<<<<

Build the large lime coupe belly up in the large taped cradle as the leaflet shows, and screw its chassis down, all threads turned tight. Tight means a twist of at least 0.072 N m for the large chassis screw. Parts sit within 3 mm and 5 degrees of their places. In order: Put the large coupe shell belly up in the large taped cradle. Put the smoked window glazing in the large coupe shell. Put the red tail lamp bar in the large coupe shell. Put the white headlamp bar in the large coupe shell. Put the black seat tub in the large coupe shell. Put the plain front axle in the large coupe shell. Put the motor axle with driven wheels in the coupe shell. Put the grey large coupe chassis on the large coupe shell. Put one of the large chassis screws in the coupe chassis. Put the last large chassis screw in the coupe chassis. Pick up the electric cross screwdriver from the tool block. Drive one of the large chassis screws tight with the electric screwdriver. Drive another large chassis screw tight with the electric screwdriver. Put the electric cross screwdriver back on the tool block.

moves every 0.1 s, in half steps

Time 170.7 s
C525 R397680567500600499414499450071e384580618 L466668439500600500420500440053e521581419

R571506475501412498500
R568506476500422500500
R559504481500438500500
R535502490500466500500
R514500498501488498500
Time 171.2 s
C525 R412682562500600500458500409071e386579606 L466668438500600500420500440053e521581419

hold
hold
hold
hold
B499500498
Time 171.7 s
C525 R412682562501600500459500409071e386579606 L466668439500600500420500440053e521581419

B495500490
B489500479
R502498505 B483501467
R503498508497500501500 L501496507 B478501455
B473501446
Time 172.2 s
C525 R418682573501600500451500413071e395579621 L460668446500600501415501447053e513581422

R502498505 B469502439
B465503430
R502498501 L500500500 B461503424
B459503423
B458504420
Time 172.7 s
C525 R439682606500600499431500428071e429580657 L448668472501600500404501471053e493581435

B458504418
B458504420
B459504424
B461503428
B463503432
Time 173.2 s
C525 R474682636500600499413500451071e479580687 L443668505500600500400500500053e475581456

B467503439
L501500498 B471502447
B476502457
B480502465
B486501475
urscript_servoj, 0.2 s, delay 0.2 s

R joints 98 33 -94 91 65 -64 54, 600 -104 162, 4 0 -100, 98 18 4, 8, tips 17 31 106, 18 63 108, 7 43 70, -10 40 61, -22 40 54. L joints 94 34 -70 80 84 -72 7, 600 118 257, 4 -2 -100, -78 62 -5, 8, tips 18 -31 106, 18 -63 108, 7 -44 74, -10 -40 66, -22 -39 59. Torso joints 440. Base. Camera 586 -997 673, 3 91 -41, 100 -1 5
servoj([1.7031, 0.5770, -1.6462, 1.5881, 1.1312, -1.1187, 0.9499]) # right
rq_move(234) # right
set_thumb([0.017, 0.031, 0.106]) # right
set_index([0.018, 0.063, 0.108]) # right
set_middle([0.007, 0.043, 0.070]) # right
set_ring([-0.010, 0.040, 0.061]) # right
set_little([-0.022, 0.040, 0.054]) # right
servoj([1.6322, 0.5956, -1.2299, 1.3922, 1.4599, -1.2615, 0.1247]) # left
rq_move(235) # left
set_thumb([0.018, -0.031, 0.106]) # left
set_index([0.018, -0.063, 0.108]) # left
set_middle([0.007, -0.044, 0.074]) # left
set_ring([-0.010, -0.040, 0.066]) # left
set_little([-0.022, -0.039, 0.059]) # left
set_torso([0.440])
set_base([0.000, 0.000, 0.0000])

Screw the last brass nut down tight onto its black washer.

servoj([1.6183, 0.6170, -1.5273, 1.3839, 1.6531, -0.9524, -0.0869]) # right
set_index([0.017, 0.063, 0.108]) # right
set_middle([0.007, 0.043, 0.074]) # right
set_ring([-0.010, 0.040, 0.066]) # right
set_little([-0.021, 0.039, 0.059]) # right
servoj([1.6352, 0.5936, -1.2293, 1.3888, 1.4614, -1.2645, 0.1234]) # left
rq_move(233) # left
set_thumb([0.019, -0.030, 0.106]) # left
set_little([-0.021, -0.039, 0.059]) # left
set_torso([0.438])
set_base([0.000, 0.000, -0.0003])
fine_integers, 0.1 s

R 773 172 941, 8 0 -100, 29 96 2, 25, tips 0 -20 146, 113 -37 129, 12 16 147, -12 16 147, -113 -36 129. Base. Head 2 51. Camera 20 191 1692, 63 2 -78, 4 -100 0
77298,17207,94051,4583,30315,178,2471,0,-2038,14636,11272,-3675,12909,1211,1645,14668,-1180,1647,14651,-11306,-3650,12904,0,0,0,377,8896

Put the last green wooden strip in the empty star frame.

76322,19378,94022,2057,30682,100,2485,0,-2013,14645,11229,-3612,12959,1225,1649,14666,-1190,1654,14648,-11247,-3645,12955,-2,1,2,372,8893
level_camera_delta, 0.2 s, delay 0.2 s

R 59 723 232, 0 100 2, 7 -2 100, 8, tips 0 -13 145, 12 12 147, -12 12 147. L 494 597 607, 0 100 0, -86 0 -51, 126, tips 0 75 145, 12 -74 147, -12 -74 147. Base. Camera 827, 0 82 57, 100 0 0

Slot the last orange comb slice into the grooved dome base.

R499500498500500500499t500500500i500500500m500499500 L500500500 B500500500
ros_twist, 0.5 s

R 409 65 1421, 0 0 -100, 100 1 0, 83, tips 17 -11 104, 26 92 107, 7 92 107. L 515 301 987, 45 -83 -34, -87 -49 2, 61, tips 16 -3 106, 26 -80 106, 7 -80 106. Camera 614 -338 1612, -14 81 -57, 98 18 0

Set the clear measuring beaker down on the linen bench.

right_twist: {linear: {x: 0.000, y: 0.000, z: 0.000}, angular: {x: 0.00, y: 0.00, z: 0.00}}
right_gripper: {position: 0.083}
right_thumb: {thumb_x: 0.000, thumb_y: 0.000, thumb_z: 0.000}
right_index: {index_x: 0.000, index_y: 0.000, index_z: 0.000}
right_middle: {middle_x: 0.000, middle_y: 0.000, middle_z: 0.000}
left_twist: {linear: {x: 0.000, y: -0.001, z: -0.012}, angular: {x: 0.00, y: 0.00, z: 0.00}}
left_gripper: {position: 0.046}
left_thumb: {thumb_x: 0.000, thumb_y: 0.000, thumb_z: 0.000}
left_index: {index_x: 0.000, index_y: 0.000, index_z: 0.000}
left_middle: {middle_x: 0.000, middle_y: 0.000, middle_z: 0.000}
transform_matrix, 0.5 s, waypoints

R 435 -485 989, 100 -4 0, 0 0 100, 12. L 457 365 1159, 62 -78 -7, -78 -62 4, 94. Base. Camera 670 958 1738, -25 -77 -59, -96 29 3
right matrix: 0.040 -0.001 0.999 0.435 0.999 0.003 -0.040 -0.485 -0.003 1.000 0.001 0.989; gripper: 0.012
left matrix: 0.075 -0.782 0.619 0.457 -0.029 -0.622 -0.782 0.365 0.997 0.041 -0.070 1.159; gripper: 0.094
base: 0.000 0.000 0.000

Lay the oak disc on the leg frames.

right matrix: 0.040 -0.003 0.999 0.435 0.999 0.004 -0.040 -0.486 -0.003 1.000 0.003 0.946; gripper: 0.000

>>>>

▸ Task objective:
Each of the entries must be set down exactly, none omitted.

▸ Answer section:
Build the large lime coupe belly up in the large taped cradle as the leaflet shows, and screw its chassis down, all threads turned tight. Tight means a twist of at least 0.072 N m for the large chassis screw. Parts sit within 3 mm and 5 degrees of their places. In order: Put the large coupe shell belly up in the large taped cradle. Put the smoked window glazing in the large coupe shell. Put the red tail lamp bar in the large coupe shell. Put the white headlamp bar in the large coupe shell. Put the black seat tub in the large coupe shell. Put the plain front axle in the large coupe shell. Put the motor axle with driven wheels in the coupe shell. Put the grey large coupe chassis on the large coupe shell. Put one of the large chassis screws in the coupe chassis. Put the last large chassis screw in the coupe chassis. Pick up the electric cross screwdriver from the tool block. Drive one of the large chassis screws tight with the electric screwdriver. Drive another large chassis screw tight with the electric screwdriver. Put the electric cross screwdriver back on the tool block.

moves every 0.1 s, in half steps

Time 170.7 s
C525 R397680567500600499414499450071e384580618 L466668439500600500420500440053e521581419

R571506475501412498500
R568506476500422500500
R559504481500438500500
R535502490500466500500
R514500498501488498500
Time 171.2 s
C525 R412682562500600500458500409071e386579606 L466668438500600500420500440053e521581419

hold
hold
hold
hold
B499500498
Time 171.7 s
C525 R412682562501600500459500409071e386579606 L466668439500600500420500440053e521581419

B495500490
B489500479
R502498505 B483501467
R503498508497500501500 L501496507 B478501455
B473501446
Time 172.2 s
C525 R418682573501600500451500413071e395579621 L460668446500600501415501447053e513581422

R502498505 B469502439
B465503430
R502498501 L500500500 B461503424
B459503423
B458504420
Time 172.7 s
C525 R439682606500600499431500428071e429580657 L448668472501600500404501471053e493581435

B458504418
B458504420
B459504424
B461503428
B463503432
Time 173.2 s
C525 R474682636500600499413500451071e479580687 L443668505500600500400500500053e475581456

B467503439
L501500498 B471502447
B476502457
B480502465
B486501475
urscript_servoj, 0.2 s, delay 0.2 s

R joints 98 33 -94 91 65 -64 54, 600 -104 162, 4 0 -100, 98 18 4, 8, tips 17 31 106, 18 63 108, 7 43 70, -10 40 61, -22 40 54. L joints 94 34 -70 80 84 -72 7, 600 118 257, 4 -2 -100, -78 62 -5, 8, tips 18 -31 106, 18 -63 108, 7 -44 74, -10 -40 66, -22 -39 59. Torso joints 440. Base. Camera 586 -997 673, 3 91 -41, 100 -1 5
servoj([1.7031, 0.5770, -1.6462, 1.5881, 1.1312, -1.1187, 0.9499]) # right
rq_move(234) # right
set_thumb([0.017, 0.031, 0.106]) # right
set_index([0.018, 0.063, 0.108]) # right
set_middle([0.007, 0.043, 0.070]) # right
set_ring([-0.010, 0.040, 0.061]) # right
set_little([-0.022, 0.040, 0.054]) # right
servoj([1.6322, 0.5956, -1.2299, 1.3922, 1.4599, -1.2615, 0.1247]) # left
rq_move(235) # left
set_thumb([0.018, -0.031, 0.106]) # left
set_index([0.018, -0.063, 0.108]) # left
set_middle([0.007, -0.044, 0.074]) # left
set_ring([-0.010, -0.040, 0.066]) # left
set_little([-0.022, -0.039, 0.059]) # left
set_torso([0.440])
set_base([0.000, 0.000, 0.0000])

Screw the last brass nut down tight onto its black washer.

servoj([1.6183, 0.6170, -1.5273, 1.3839, 1.6531, -0.9524, -0.0869]) # right
set_index([0.017, 0.063, 0.108]) # right
set_middle([0.007, 0.043, 0.074]) # right
set_ring([-0.010, 0.040, 0.066]) # right
set_little([-0.021, 0.039, 0.059]) # right
servoj([1.6352, 0.5936, -1.2293, 1.3888, 1.4614, -1.2645, 0.1234]) # left
rq_move(233) # left
set_thumb([0.019, -0.030, 0.106]) # left
set_little([-0.021, -0.039, 0.059]) # left
set_torso([0.438])
set_base([0.000, 0.000, -0.0003])
fine_integers, 0.1 s

R 773 172 941, 8 0 -100, 29 96 2, 25, tips 0 -20 146, 113 -37 129, 12 16 147, -12 16 147, -113 -36 129. Base. Head 2 51. Camera 20 191 1692, 63 2 -78, 4 -100 0
77298,17207,94051,4583,30315,178,2471,0,-2038,14636,11272,-3675,12909,1211,1645,14668,-1180,1647,14651,-11306,-3650,12904,0,0,0,377,8896

Put the last green wooden strip in the empty star frame.

76322,19378,94022,2057,30682,100,2485,0,-2013,14645,11229,-3612,12959,1225,1649,14666,-1190,1654,14648,-11247,-3645,12955,-2,1,2,372,8893
level_camera_delta, 0.2 s, delay 0.2 s

R 59 723 232, 0 100 2, 7 -2 100, 8, tips 0 -13 145, 12 12 147, -12 12 147. L 494 597 607, 0 100 0, -86 0 -51, 126, tips 0 75 145, 12 -74 147, -12 -74 147. Base. Camera 827, 0 82 57, 100 0 0

Slot the last orange comb slice into the grooved dome base.

R499500498500500500499t500500500i500500500m500499500 L500500500 B500500500
ros_twist, 0.5 s

R 409 65 1421, 0 0 -100, 100 1 0, 83, tips 17 -11 104, 26 92 107, 7 92 107. L 515 301 987, 45 -83 -34, -87 -49 2, 61, tips 16 -3 106, 26 -80 106, 7 -80 106. Camera 614 -338 1612, -14 81 -57, 98 18 0

Set the clear measuring beaker down on the linen bench.

right_twist: {linear: {x: 0.000, y: 0.000, z: 0.000}, angular: {x: 0.00, y: 0.00, z: 0.00}}
right_gripper: {position: 0.083}
right_thumb: {thumb_x: 0.000, thumb_y: 0.000, thumb_z: 0.000}
right_index: {index_x: 0.000, index_y: 0.000, index_z: 0.000}
right_middle: {middle_x: 0.000, middle_y: 0.000, middle_z: 0.000}
left_twist: {linear: {x: 0.000, y: -0.001, z: -0.012}, angular: {x: 0.00, y: 0.00, z: 0.00}}
left_gripper: {position: 0.046}
left_thumb: {thumb_x: 0.000, thumb_y: 0.000, thumb_z: 0.000}
left_index: {index_x: 0.000, index_y: 0.000, index_z: 0.000}
left_middle: {middle_x: 0.000, middle_y: 0.000, middle_z: 0.000}
transform_matrix, 0.5 s, waypoints

R 435 -485 989, 100 -4 0, 0 0 100, 12. L 457 365 1159, 62 -78 -7, -78 -62 4, 94. Base. Camera 670 958 1738, -25 -77 -59, -96 29 3
right matrix: 0.040 -0.001 0.999 0.435 0.999 0.003 -0.040 -0.485 -0.003 1.000 0.001 0.989; gripper: 0.012
left matrix: 0.075 -0.782 0.619 0.457 -0.029 -0.622 -0.782 0.365 0.997 0.041 -0.070 1.159; gripper: 0.094
base: 0.000 0.000 0.000

Lay the oak disc on the leg frames.

right matrix: 0.040 -0.003 0.999 0.435 0.999 0.004 -0.040 -0.486 -0.003 1.000 0.003 0.946; gripper: 0.000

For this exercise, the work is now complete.